On Adding GZip Compression To StaticSiteGenerator
In an attempt to be a Good Web Citizen, I thought I’d try to add some GZip compression to the responses served up by the StaticSiteGenerator.
What kind of performance increases will I get from this? Likely very little as my site is incredibly basic.
Who’s asking for this update? Absolutely no one.
Why am I doing it? Curiosity.
Question 1: Performance Increase?
I’m assuming there will be little to none. The site is essentially 99% text based. The other 1% would be the few images served up.
- Non GZipped: 169kb transfered
- GZipped: 54.8kb transferred
Roughly a third less transferred to the client. I guess my assumption above was incorrect!
Question 2: How Complicated Would This Be?
Go is a very well thought out language purpose built for creating web applications. My assumption here is that it would be very straight forward.
As I’m by no means an effective Go programmer, and my experience is very limited with the language, I did what any developer would do: Google it.

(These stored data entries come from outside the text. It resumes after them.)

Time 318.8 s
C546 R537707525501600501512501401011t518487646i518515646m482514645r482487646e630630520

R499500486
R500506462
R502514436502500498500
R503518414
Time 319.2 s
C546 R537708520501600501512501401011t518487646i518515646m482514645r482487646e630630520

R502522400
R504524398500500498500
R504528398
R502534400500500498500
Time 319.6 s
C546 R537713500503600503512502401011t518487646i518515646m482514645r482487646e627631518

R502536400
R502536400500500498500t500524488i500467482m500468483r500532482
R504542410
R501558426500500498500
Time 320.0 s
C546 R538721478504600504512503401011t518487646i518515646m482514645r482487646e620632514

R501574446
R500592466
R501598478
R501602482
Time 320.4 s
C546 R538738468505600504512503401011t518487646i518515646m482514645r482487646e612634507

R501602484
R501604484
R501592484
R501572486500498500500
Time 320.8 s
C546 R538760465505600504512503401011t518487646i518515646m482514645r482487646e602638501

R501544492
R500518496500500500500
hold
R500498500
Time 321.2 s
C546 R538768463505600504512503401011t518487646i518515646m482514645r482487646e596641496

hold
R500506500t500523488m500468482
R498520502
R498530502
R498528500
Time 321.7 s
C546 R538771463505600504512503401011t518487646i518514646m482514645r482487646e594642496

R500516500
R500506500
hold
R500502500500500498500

I found a few examples that relied on 3rd party packages to solve the problem, but as I always try to limit my reliance on others packages, I continued until I found something that relied solely on the Go stdlib. I found this example by bryfry, plugged it in and it worked instantly.
Conclusion
This was a fun little experiment. It was refreshing to dip my toes back into Go again, and dust off the knowledge a bit.
Go’s middleware design pattern is incredibly effective allowing for an elegant plug-n-play solution.
I was suitably impressed with the performance gains of adding just a few lines of code. A third of the file size is enough to ensure that I definitely use this on all my other projects.
I also always find it satisfying to work towards being a Good Web Citizen. No sense in adding more unnecessary bandwidth to the internet.